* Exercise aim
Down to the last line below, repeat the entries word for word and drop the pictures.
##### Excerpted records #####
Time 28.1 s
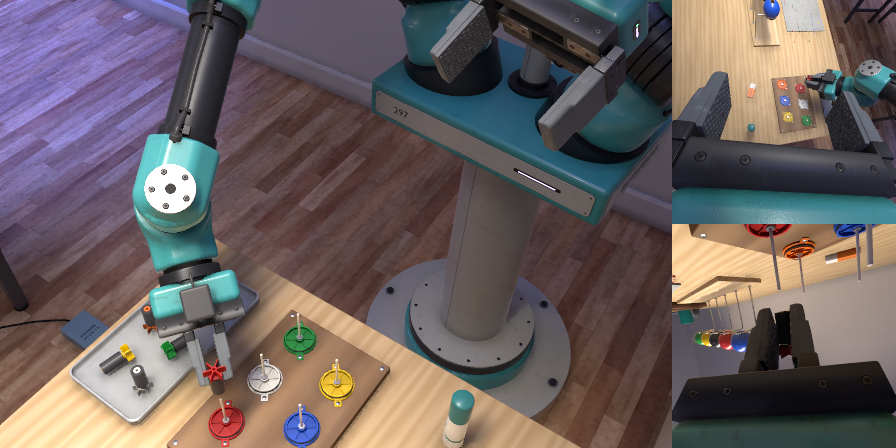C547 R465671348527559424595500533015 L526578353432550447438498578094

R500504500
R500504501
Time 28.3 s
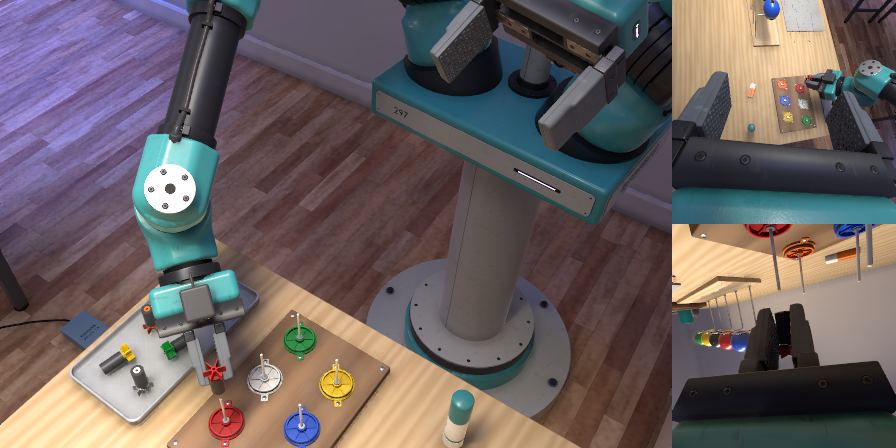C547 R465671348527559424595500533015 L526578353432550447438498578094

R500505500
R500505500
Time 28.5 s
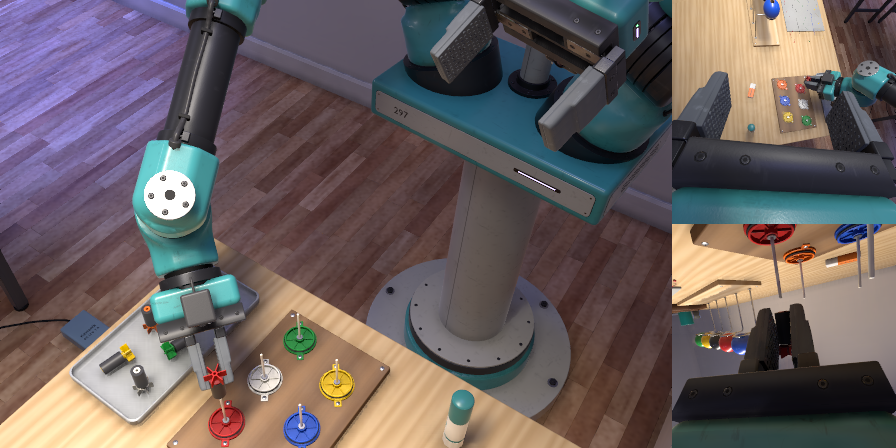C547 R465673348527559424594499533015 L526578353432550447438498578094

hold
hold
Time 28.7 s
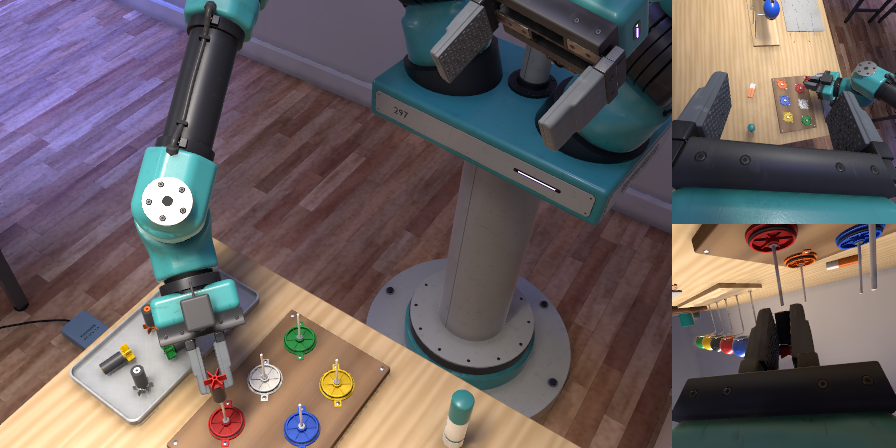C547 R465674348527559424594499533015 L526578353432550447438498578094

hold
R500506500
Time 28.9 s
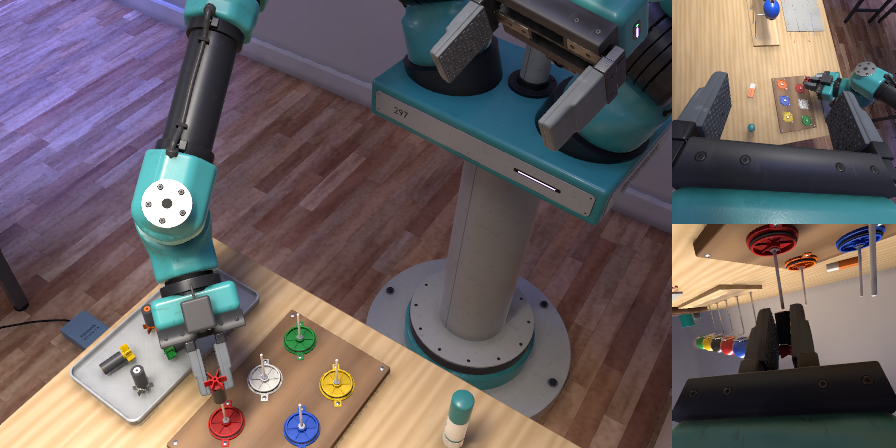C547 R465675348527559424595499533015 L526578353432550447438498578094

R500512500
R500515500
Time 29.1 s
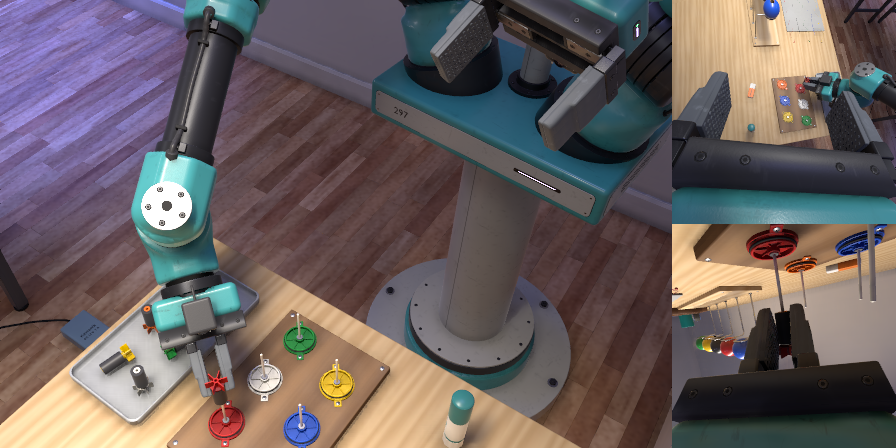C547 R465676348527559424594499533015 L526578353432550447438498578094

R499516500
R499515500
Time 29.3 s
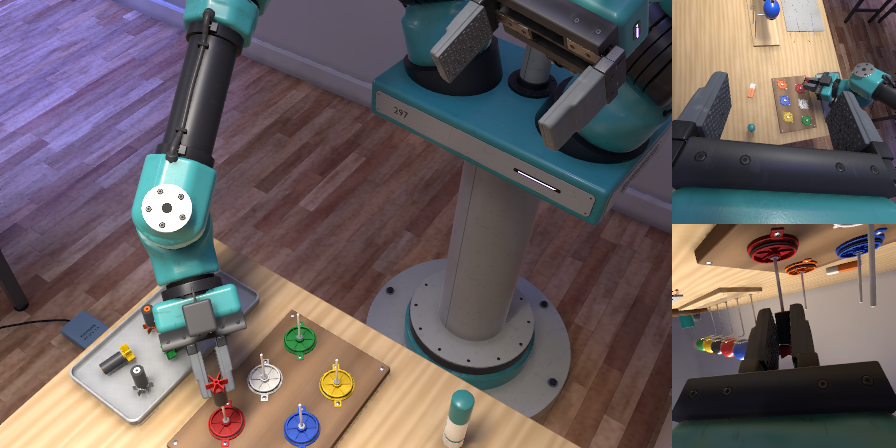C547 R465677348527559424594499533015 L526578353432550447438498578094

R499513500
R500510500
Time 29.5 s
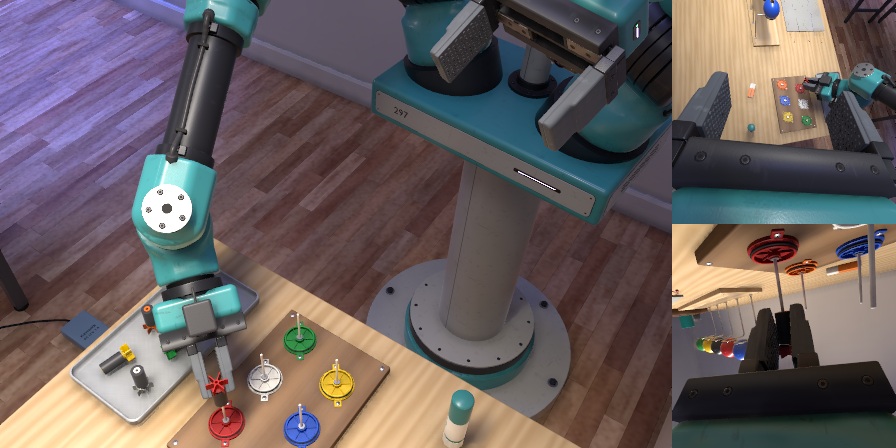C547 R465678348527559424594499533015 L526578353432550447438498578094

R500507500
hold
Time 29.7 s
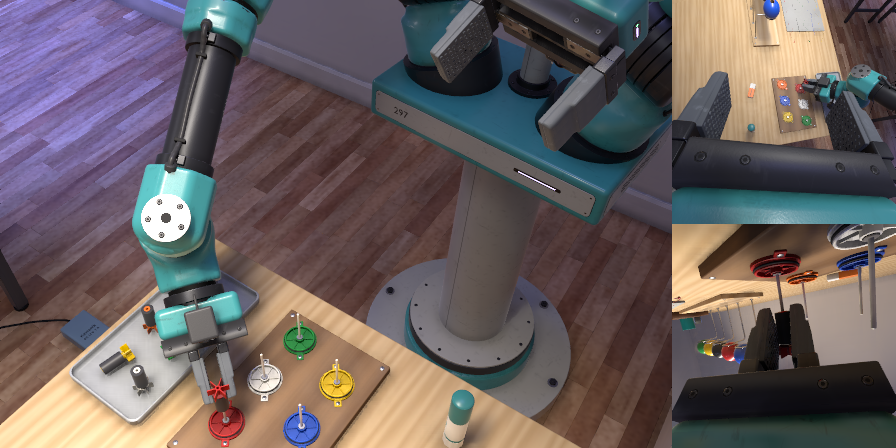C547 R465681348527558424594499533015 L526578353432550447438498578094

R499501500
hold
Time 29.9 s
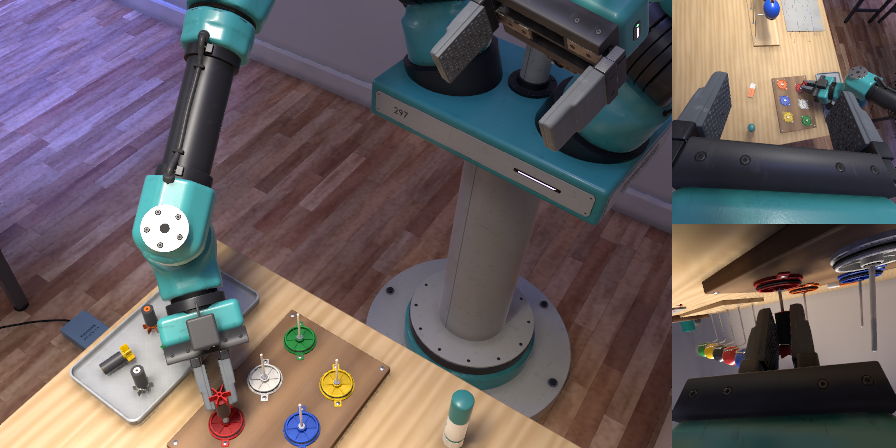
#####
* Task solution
Time 28.1 s
C547 R465671348527559424595500533015 L526578353432550447438498578094

R500504500
R500504501
Time 28.3 s
C547 R465671348527559424595500533015 L526578353432550447438498578094

R500505500
R500505500
Time 28.5 s
C547 R465673348527559424594499533015 L526578353432550447438498578094

hold
hold
Time 28.7 s
C547 R465674348527559424594499533015 L526578353432550447438498578094

hold
R500506500
Time 28.9 s
C547 R465675348527559424595499533015 L526578353432550447438498578094

R500512500
R500515500
Time 29.1 s
C547 R465676348527559424594499533015 L526578353432550447438498578094

R499516500
R499515500
Time 29.3 s
C547 R465677348527559424594499533015 L526578353432550447438498578094

R499513500
R500510500
Time 29.5 s
C547 R465678348527559424594499533015 L526578353432550447438498578094

R500507500
hold
Time 29.7 s
C547 R465681348527558424594499533015 L526578353432550447438498578094

R499501500
hold
Time 29.9 s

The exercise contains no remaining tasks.